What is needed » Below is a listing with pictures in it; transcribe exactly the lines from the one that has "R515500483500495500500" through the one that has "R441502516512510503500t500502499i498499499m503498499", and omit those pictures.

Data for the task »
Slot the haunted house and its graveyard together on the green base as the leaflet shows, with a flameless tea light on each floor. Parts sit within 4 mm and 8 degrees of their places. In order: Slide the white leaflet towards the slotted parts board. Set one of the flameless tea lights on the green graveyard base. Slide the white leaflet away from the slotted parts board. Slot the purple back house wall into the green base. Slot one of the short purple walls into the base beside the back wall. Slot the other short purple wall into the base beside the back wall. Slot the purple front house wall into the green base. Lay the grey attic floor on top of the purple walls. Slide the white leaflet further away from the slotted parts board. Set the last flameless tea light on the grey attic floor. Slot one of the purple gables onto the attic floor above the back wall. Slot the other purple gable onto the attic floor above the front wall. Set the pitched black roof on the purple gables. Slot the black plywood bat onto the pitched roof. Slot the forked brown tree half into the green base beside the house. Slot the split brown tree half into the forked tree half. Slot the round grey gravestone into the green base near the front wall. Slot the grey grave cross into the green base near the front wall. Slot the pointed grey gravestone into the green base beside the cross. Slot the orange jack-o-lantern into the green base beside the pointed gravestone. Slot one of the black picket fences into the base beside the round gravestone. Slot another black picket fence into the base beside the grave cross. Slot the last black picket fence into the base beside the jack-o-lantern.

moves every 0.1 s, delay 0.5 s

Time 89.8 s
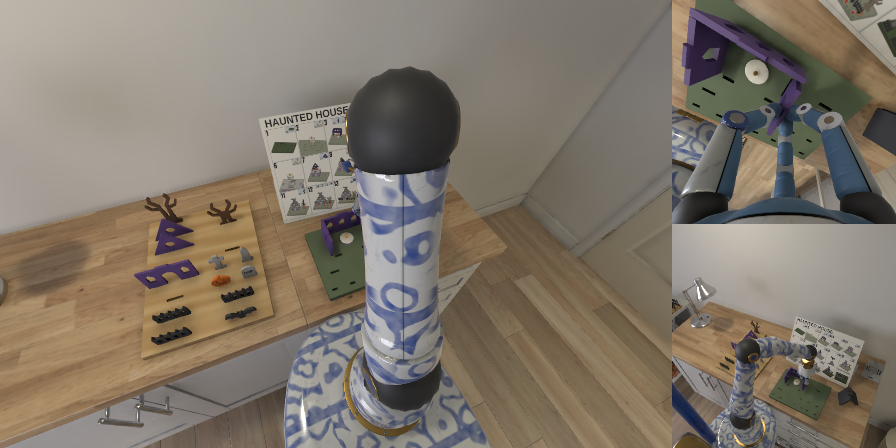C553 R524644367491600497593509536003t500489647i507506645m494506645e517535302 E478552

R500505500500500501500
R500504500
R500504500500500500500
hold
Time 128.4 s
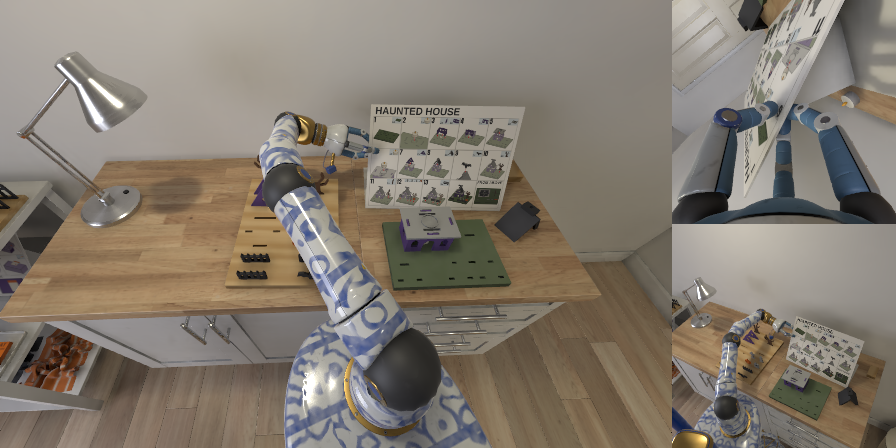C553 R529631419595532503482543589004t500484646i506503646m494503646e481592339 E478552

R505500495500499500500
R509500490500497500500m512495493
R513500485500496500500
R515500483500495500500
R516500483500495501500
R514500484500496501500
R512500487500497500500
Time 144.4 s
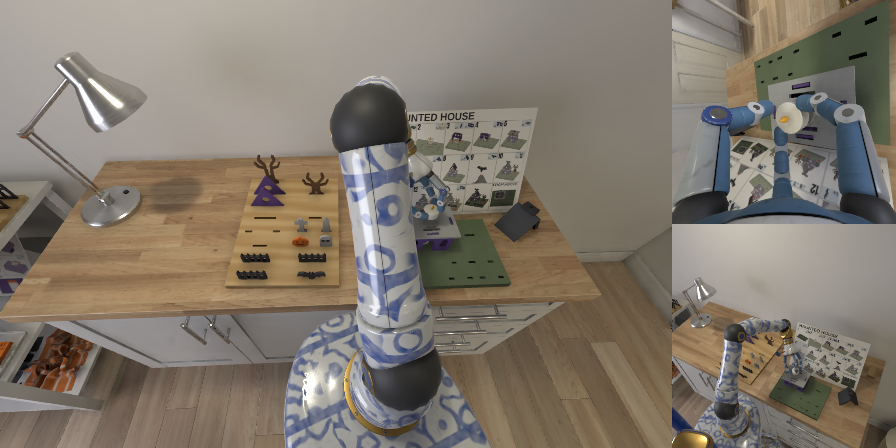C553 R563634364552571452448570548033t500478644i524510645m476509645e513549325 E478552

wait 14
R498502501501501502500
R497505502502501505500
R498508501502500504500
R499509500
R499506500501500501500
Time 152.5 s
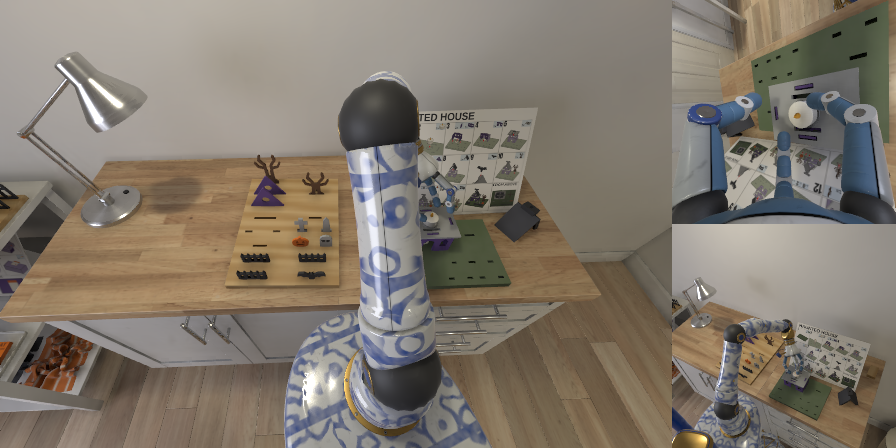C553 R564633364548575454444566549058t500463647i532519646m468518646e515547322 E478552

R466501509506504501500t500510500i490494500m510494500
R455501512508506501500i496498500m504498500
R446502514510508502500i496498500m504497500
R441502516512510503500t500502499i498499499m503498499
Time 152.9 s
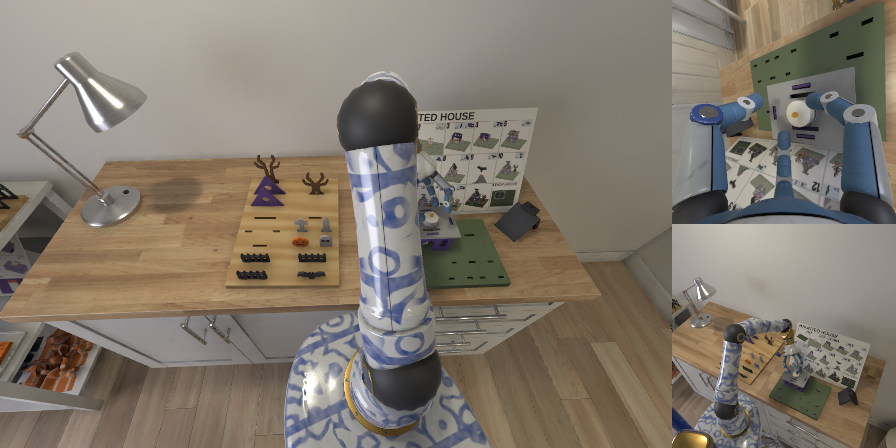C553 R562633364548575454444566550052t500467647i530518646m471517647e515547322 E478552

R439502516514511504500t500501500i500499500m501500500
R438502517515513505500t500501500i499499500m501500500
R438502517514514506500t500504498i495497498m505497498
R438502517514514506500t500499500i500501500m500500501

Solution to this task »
R515500483500495500500
R516500483500495501500
R514500484500496501500
R512500487500497500500
Time 144.4 s
C553 R563634364552571452448570548033t500478644i524510645m476509645e513549325 E478552

wait 14
R498502501501501502500
R497505502502501505500
R498508501502500504500
R499509500
R499506500501500501500
Time 152.5 s
C553 R564633364548575454444566549058t500463647i532519646m468518646e515547322 E478552

R466501509506504501500t500510500i490494500m510494500
R455501512508506501500i496498500m504498500
R446502514510508502500i496498500m504497500
R441502516512510503500t500502499i498499499m503498499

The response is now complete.